Bir aşk hikayesinde, resmi çiftin içinde kahramanı ve döteragonisti buluruz. Destansı bir hikayede ikincil bir lider, arkadaş, ortak, efendi; hepsi deuteragonist karakterlerdir. Kahramanıyla bir bağ kuran ve onun duygularını ve düşüncelerini ifade etmesine izin veren ilişkisel bir karakterdir.
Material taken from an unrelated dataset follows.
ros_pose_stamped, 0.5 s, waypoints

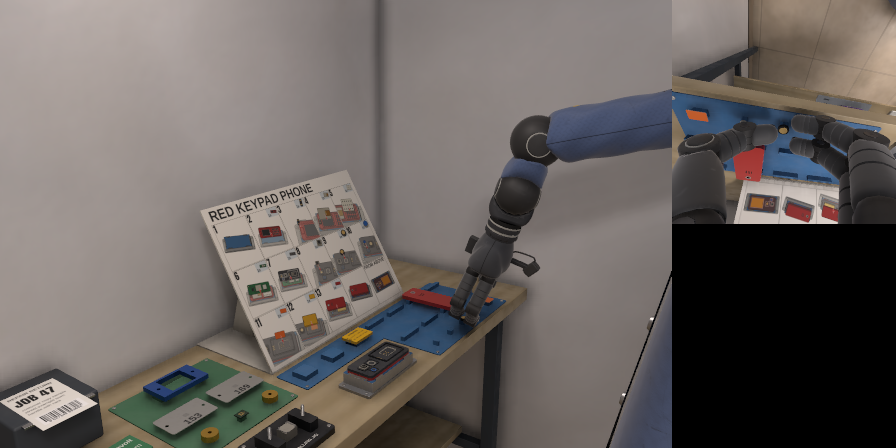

Bununla birlikte, bu figürler, antik Yunan trajedisinden geldiklerinden, daha çok bazen daha modern eserlere karşılık gelen bir yapıdır ve diğerlerini bulmak genellikle daha zordur.
Kahramanın, döteragonistin ve üçgene sahip olanın sınırları ve yapısı, Antik Yunan'ın eserleri kadar net veya spesifik değildir, çünkü modern eserlerde karakterlerin kemerleri çok daha geniş ve dalgalı olma eğilimindedir.
Edebiyatta deuteragonistler
Literatürde, bir döteragonistin bulduğumuz en kesin tanımı, kahramanın "ortağı" dır. Örneğin, Mark Twain'in The Adventures of Huckelberry Finn kitabında, ana karakter elbette Huck'tır ve sürekli yoldaşı Jim deuteragonisttir.
Bu kitapta yer alan Tom Sawyer'ın önemli figürü, tarihteki bazı önemli olayların gelişiminin arkasındaki itici güç olan üçgen kişiden başka bir şey değildir.
Edebiyattaki bir diğer ünlü döteragonist, Sir Arthur Conan Doyle'un eserleri serisinden, Sherlock Holmes'un maceraları ve araştırmalarındaki arkadaşı Dr. John Watson'dır.
Dr. Watson zeki, profesyonel ve sorumluluk sahibi bir adamken; vizyonu Sherlock'tan daha çarpıktır ve dedektifin bir durumdan tüm olasılıkları ve çıkarımları göstermesine izin verir ve sonuçta onu güçlendirir.
Referanslar
- Kahramanlar, antagonistler ve döteragonistler, aman tanrım! Englishemporium.wordpress.com'dan kurtarıldı.
- Antik Yunan edebiyatı tarihi, cilt 1. Karl Otfried Muller. Books.google.cl adresinden kurtarıldı.
- Üzerine yaz! Deuteragonist ve Tritagonist. Dailykos.com'dan kurtarıldı.